Depth pruning to ~18 layers yields ~260M params.
7.6 Stage 6: Quantization
apr quantize plan \
--model ./checkpoints/albor-merged-350m/ \
--method q4_k \
--output ./checkpoints/albor-q4/
# Plan checks: model exists, format valid, output size estimate (~90MB)
apr quantize apply \
--model ./checkpoints/albor-merged-350m/ \
--method q4_k \
--output ./checkpoints/albor-q4/
# Export for broad compatibility
apr export plan --model ./checkpoints/albor-q4/ --format gguf
apr export apply \
--model ./checkpoints/albor-q4/ \
--format gguf \
--output ./release/albor-350m-q4_k.gguf
Produces: albor-q4-350m — 4-bit quantized, ~90MB on disk
Exercises: apr quantize, apr export (GGUF, SafeTensors)
Expected: <1% benchmark loss from Q4_K quantization. Model runs on any
device — phones, Raspberry Pi, browsers (WASM via trueno).
7.7 Benchmark Trajectory
Every stage is benchmarked. The trajectory itself is a key result. Code completion metrics (HumanEval, FIM) are primary; general benchmarks are secondary.

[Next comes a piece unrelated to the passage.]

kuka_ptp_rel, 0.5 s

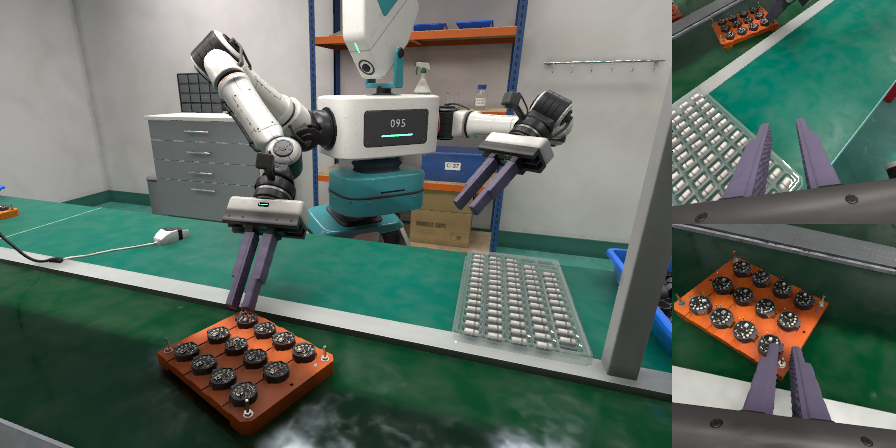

| Stage | Model | Params | Size | HumanEval | MBPP | CPU tok/s |
|---|---|---|---|---|---|---|
| 1 | albor-base | 350M | ~700MB | ~8% | ~8% | — |
| 2 | albor-distill | 350M | ~700MB | ~13-15% | ~10-12% | — |
| 3 | albor-instruct | 350M | ~700MB | ~14-16% | ~11-13% | — |
| 4 | albor-merged | 350M | ~700MB | ~15-17% | ~12-14% | — |
| 5 | albor-pruned | ~175M | ~350MB | ~12-14% | ~10-12% | — |
| 6 | albor-q4 | 350M | ~90MB | ~14-16% | ~11-13% | >50 |
Numbers are estimates. The distillation gain (+2-7 points over base) assumes 500M-2B tokens of teacher logits. This is conservative — published distillation results show larger gains with dense teachers (phi-1 used GPT-3.5, a dense model). Our MoE→dense distillation path is uncharted at 350M scale. The FIM column is removed because there is no standardized FIM benchmark — we will define our own eval and report absolute numbers, not targets. CPU tok/s measured on Xeon at Q4.